The value k signifies the number of extremes considered in the estimator. In the upcoming discussions, k will be contingent upon n, leading us to employ the notation \(k_n\) instead of k. A fundamental condition in extreme value theory is expressed as:

$$\begin{aligned} k_n\rightarrow \infty , \; \frac{k_n}{n}\rightarrow 0, \quad \text { as } n\rightarrow \infty . \end{aligned}$$
(5)

Note that \(\hat{\Gamma }^{time}_{\textbf{X}\rightarrow \textbf{Y}}(p)\) always lies between zero and one. The next theorem shows that such a statistic is “reasonable” by showing that it is asymptotically unbiased. This result doesn’t necessitate any stringent model assumptions; it only relies on the assumption of a certain rate of convergence for the empirical distribution function.

Theorem 5

Let \((\textbf{X},\textbf{Y})^\top =((X_t,Y_t)^\top , t\in \mathbb {Z})\) be a stationary bivariate time series, whose marginal distributions are absolutely continuous with support on some neighborhood of infinity. Let \(\Gamma ^{time}_{\textbf{X}\rightarrow \textbf{Y}}(p)\) exist. Let \(k_n\) satisfy (5) and

$$\begin{aligned} \frac{n}{k_n}\mathbb {P}\left( \frac{n}{k_n} \sup _{x\in \mathbb {R}}|\hat{F}_X(x)-F_X(x)|>\delta \right) \overset{n\rightarrow \infty }{\longrightarrow }0, \,\,\, \forall \delta >0. \end{aligned}$$
(6)

Then, \({{\,\mathrm{\mathbb {E}\,}\,}}\hat{\Gamma }^{time}_{\textbf{X}\rightarrow \textbf{Y}}(p)\overset{n\rightarrow \infty }{\rightarrow }\Gamma ^{time}_{\textbf{X}\rightarrow \textbf{Y}}(p)\).Footnote 5

Consequence 1

Let \(\textbf{X}\rightarrow \textbf{Y}\). Under the assumptions of Theorems 1 and 5, the proposed estimator is consistent; that is, \(\hat{\Gamma }^{time}_{\textbf{X}\rightarrow \textbf{Y}}(p)\overset{P}{\rightarrow }\Gamma ^{time}_{\textbf{X}\rightarrow \textbf{Y}}(p)\) as \(n\rightarrow \infty\).

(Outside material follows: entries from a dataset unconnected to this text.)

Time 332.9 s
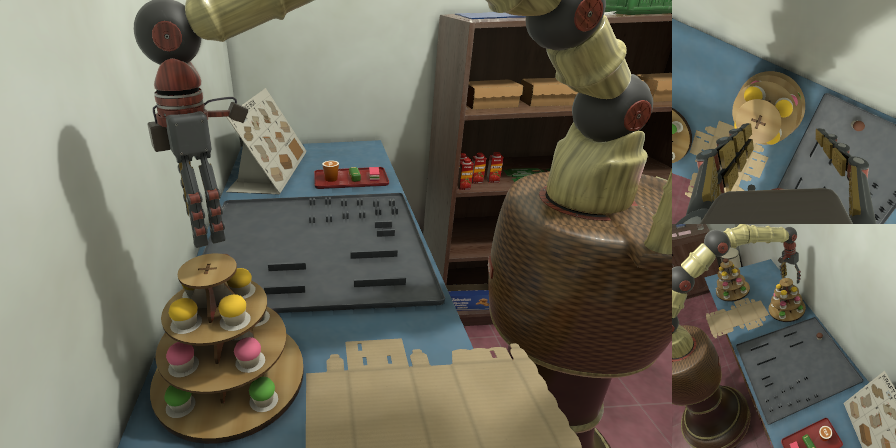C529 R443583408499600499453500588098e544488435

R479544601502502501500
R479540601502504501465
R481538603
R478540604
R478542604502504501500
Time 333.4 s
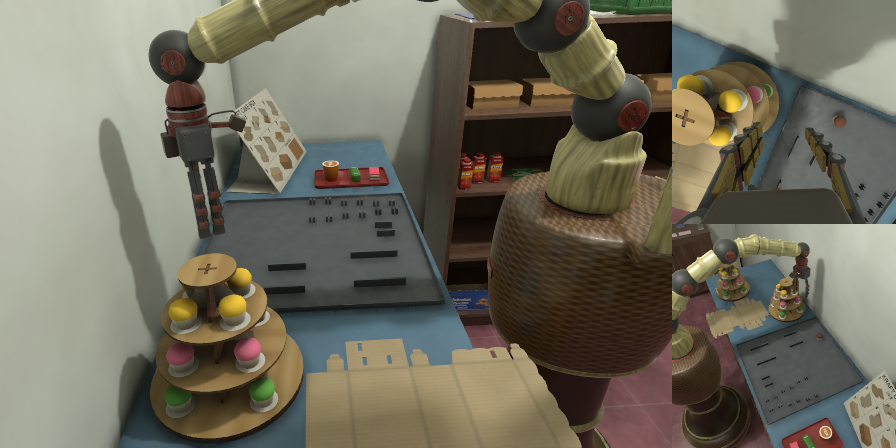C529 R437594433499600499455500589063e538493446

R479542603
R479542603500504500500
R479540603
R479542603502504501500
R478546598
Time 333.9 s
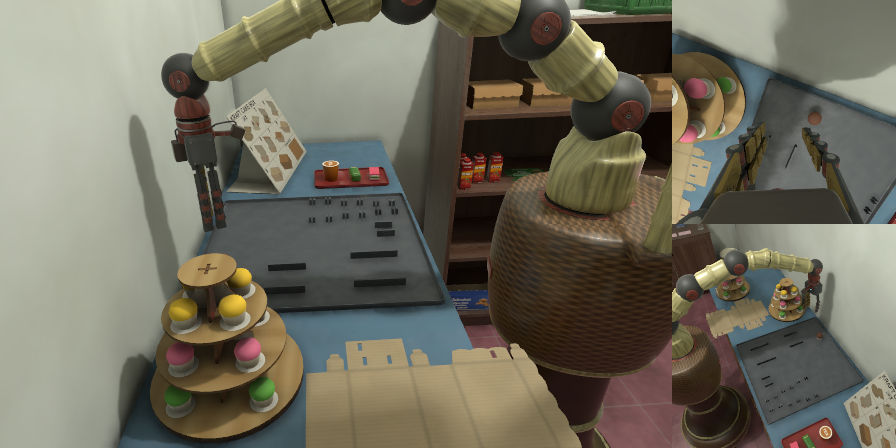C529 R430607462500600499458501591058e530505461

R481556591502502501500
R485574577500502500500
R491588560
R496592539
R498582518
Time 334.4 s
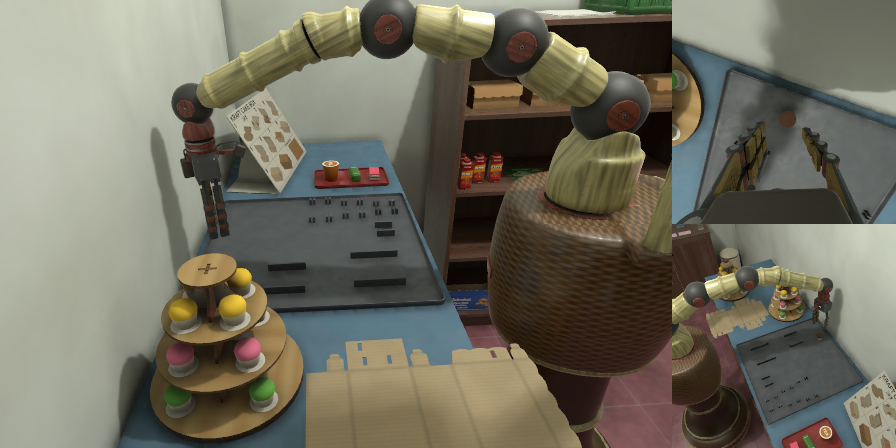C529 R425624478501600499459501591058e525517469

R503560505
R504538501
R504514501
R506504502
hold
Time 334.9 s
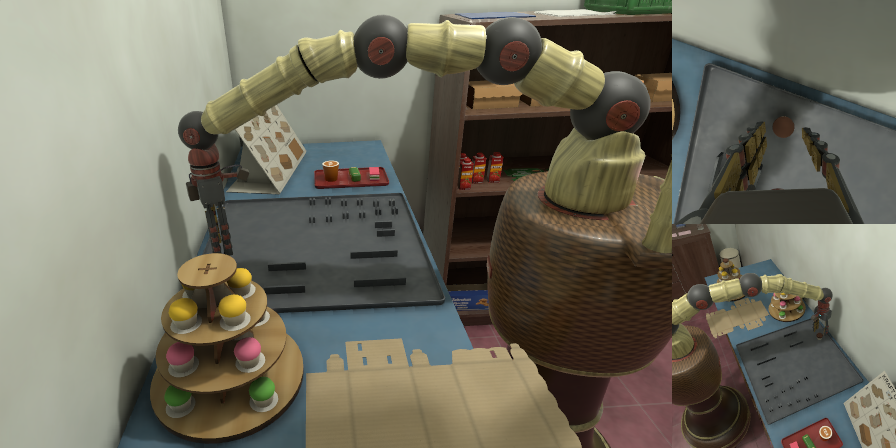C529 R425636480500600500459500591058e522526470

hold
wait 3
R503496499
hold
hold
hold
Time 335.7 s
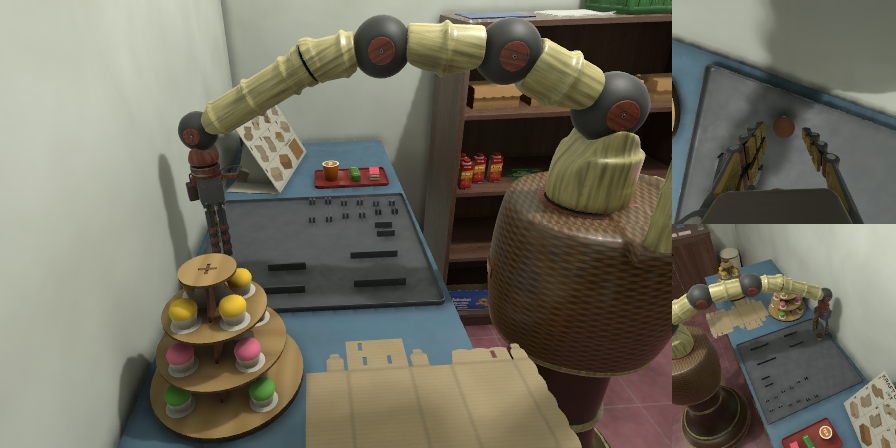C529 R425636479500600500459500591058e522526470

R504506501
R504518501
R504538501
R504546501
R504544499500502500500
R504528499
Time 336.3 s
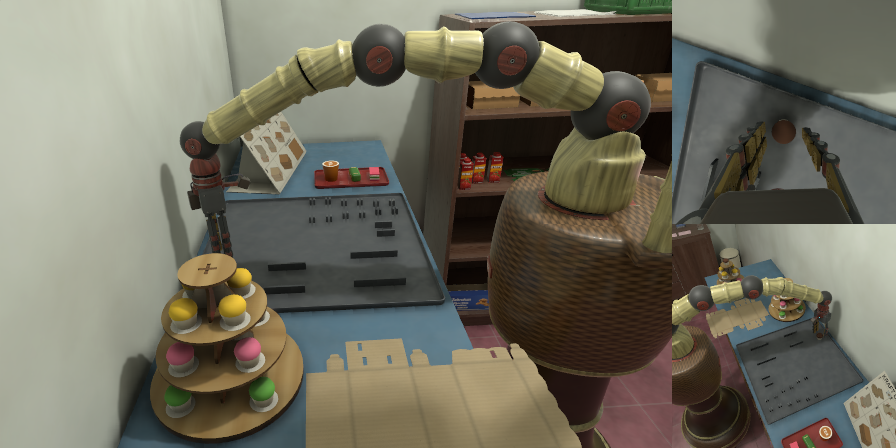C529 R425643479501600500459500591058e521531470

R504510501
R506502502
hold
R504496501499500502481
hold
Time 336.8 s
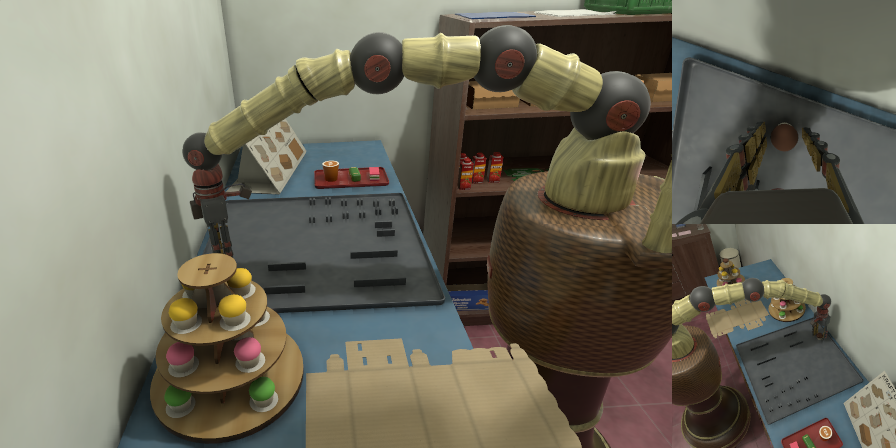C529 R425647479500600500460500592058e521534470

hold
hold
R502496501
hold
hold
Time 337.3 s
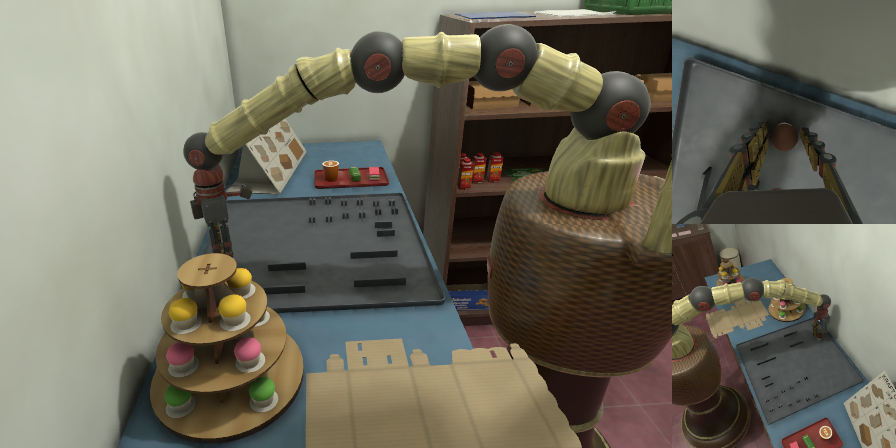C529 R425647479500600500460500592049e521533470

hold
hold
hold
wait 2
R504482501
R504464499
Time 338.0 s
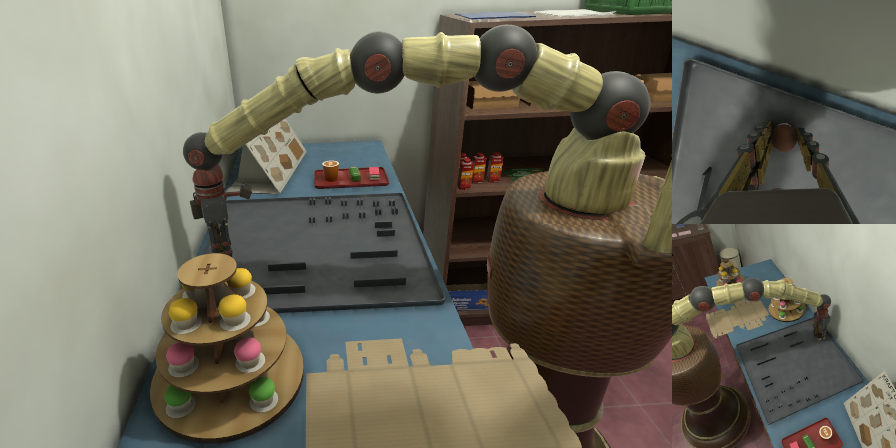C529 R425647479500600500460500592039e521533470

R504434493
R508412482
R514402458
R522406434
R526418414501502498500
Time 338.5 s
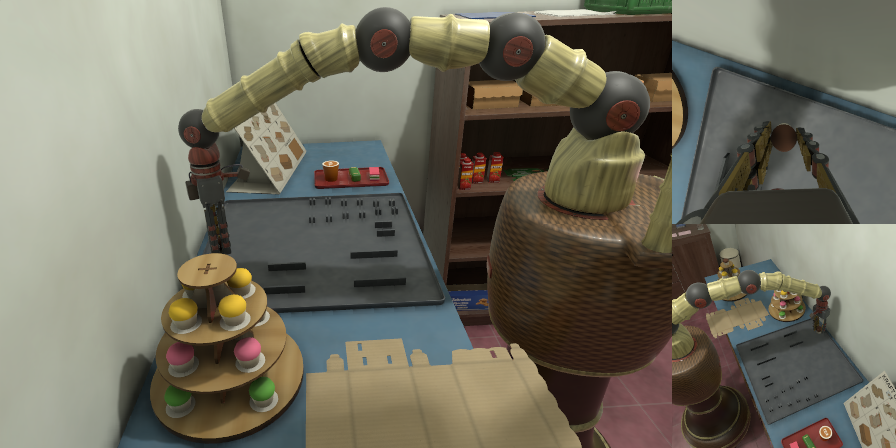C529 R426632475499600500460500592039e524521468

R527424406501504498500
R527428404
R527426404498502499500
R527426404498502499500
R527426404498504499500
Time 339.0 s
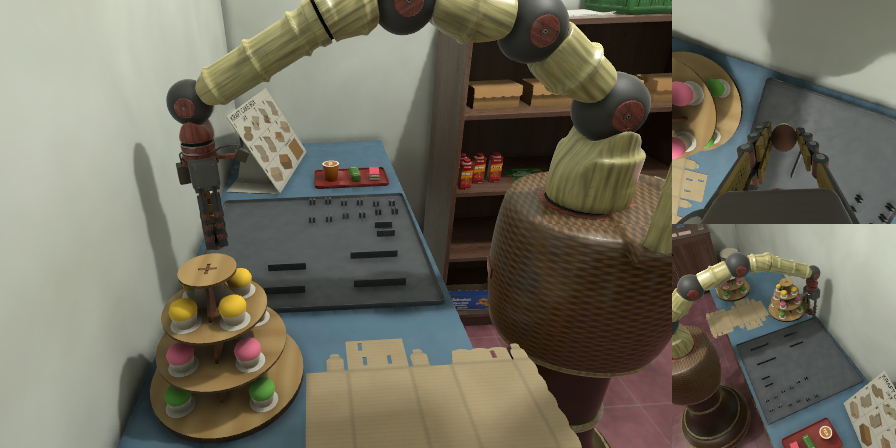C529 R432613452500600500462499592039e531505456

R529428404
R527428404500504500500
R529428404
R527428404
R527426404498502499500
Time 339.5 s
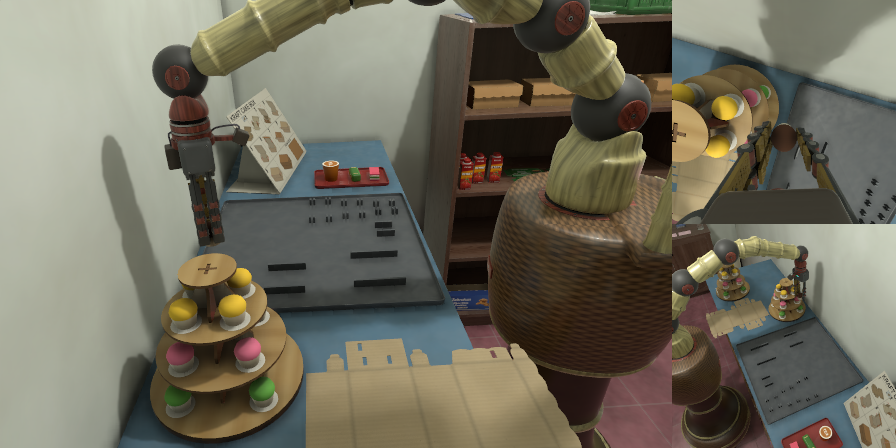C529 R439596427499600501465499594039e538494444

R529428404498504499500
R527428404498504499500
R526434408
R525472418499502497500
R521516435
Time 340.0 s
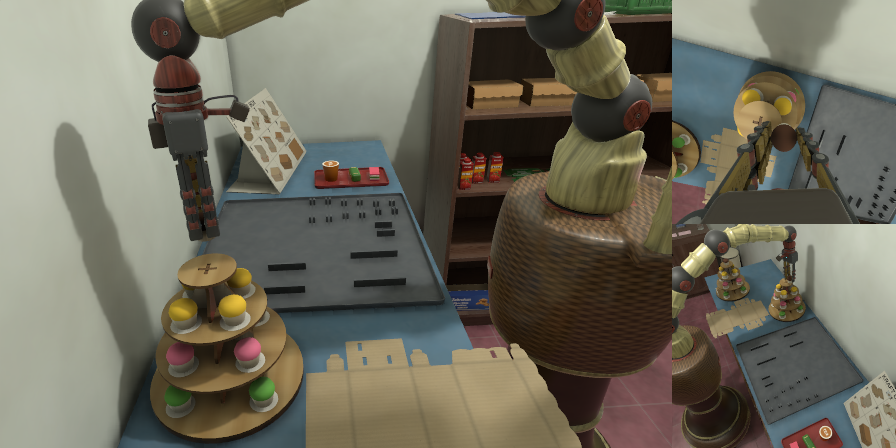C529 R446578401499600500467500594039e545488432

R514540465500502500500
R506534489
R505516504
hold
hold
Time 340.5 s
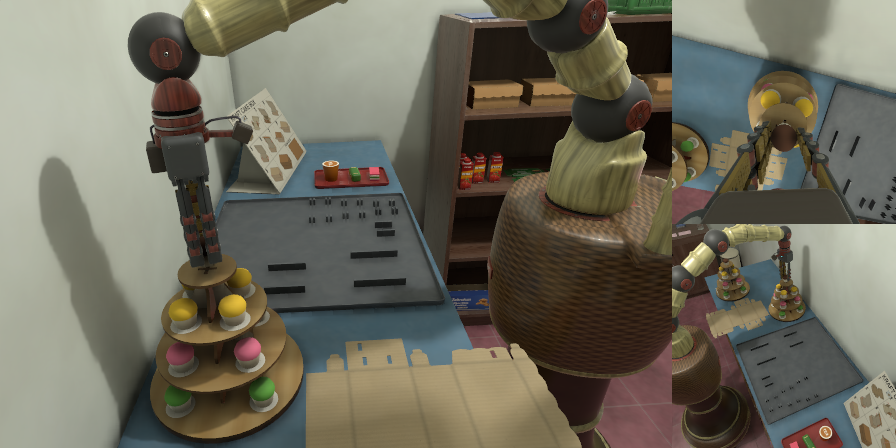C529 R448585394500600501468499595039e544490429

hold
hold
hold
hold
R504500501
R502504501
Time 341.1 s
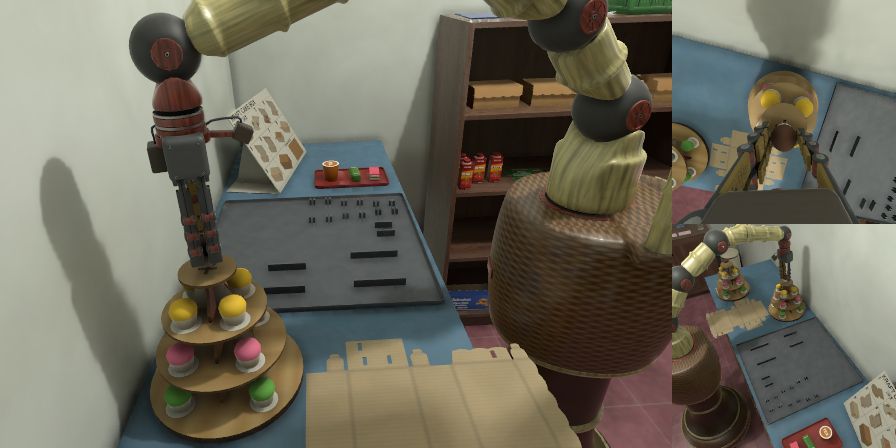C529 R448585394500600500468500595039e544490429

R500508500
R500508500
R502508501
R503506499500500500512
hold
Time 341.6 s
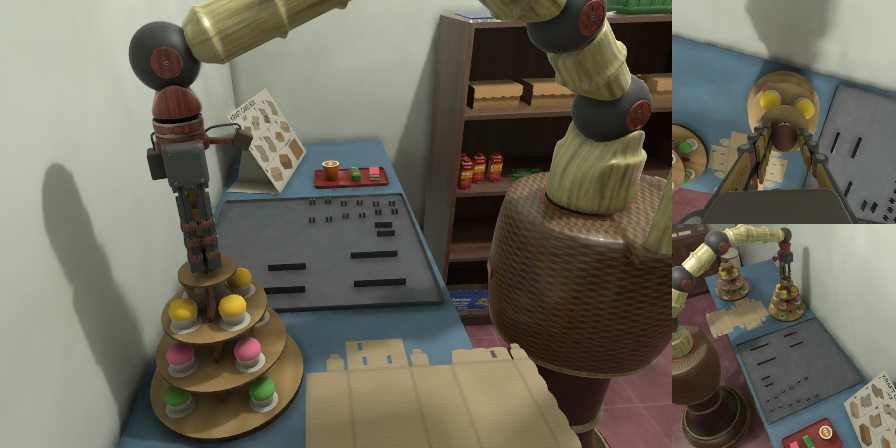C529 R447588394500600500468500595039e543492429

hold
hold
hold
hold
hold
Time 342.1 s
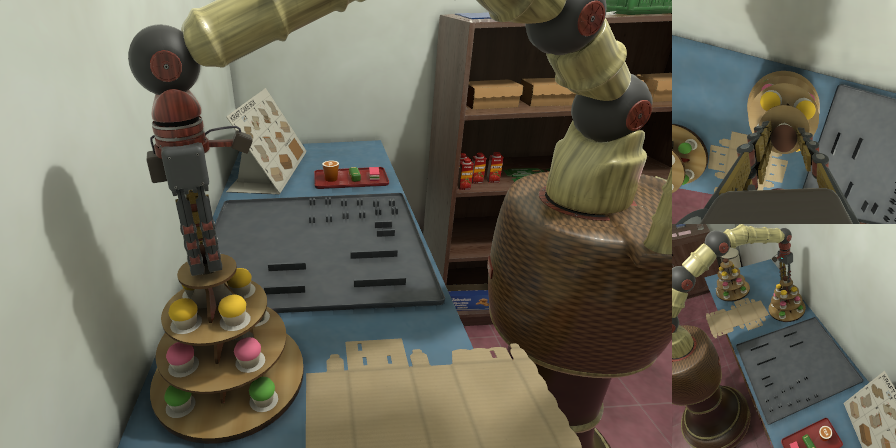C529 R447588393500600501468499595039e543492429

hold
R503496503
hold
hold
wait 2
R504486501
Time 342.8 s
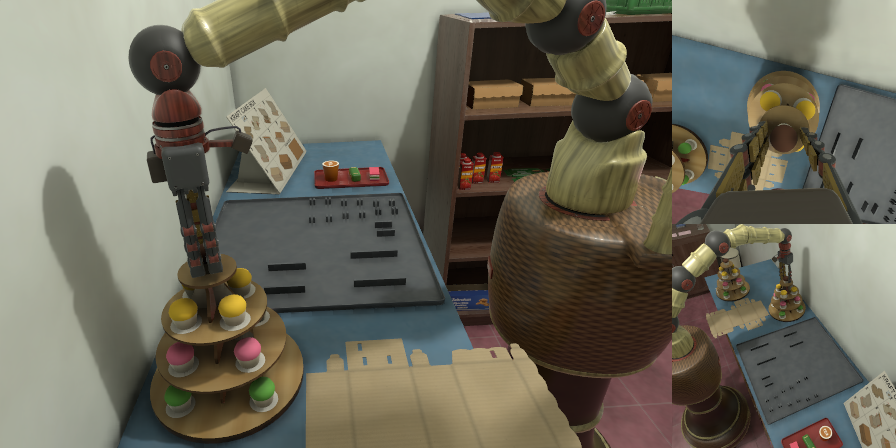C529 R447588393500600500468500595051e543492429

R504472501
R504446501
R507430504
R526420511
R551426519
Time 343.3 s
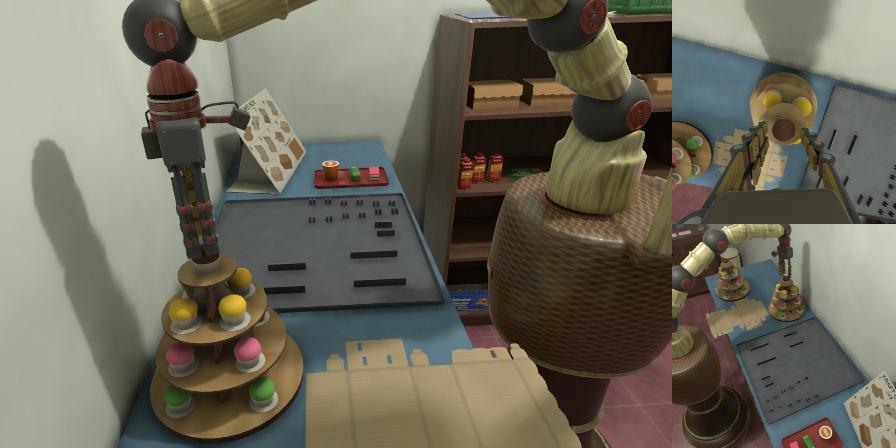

The proofs of Theorem 5 and Consequence 1 can be found in Appendix B. To establish asymptotic properties of \(\hat{\Gamma }^{time}_{\textbf{X}\rightarrow \textbf{Y}}(p)\), it is reasonable to assume the consistency of \(\hat{F}_X\). However, this assumption is accompanied by an additional requirement for the rate of its convergence, as specified in condition (6). While this condition is not overly restrictive, we believe that the condition (6) can be improved. For iid random variables, condition (6) holds if \(k_n^2/n \rightarrow \infty\) (follows from the Dvoretzky–Kiefer–Wolfowitz inequality). The following lemma establishes that condition (6) is also fulfilled within a certain subset of autoregressive models.

Lemma 3

Let \(\textbf{X} = (X_t, t\in \mathbb {Z})\) has the form

$$X_t = \sum _{k=0}^\infty a_k \varepsilon _{t-k},$$

where \((\varepsilon _t, t \in \mathbb {Z})\) are iid random variables with density \(f_\varepsilon\). Assume \(|a_k|\le \gamma k^{-\beta }\) for some \(\beta >1\), \(\gamma >0\) and all \(k \in \mathbb {N}\). Let \(f^\star = \max (1, |f_\varepsilon |_{\infty }, |f'_{\varepsilon }|_{\infty }) < \infty\), where \(|f|_{\infty } = \sup _{x\in \mathbb {R}}|f(x)|\) is the supremum norm. Assume \({{\,\mathrm{\mathbb {E}\,}\,}}|\varepsilon _0|^q<\infty\) for \(q>2\) and \(\mathbb {P}(|\varepsilon _0|>x) \le L(\log x)^{-r_0}x^{-q}\) for some constants \(L>0, r_0>1\) and for every \(x>1\). If the sequence \((k_n)\) satisfies (5) and

$$\begin{aligned} \exists c>\max \left\{ \frac{1}{2},\frac{2}{1+q\beta }\right\} : \frac{k_n}{n^c}\rightarrow \infty , \text { as }n\rightarrow \infty , \end{aligned}$$
(7)

then the condition (6) is satisfied.

The proof can be found in Appendix B. It is based on Proposition 13 in Chen and Wu (2018). Several concentration bounds exist that describe the convergence speed of the empirical distribution functions, and different assumptions can be made to guarantee the validity of the condition (6). According to Theorem 1.2 in Kontorovich and Weiss (2014), condition (6) holds for geometrically ergodic Markov chains. Regrettably, this result was originally presented solely for \(\mathbb {N}\)-valued random variables. The Dvoretzky–Kiefer–Wolfowitz inequality provides a similar outcome, but we did not come across a specific adaptation of this inequality for autoregressive time series.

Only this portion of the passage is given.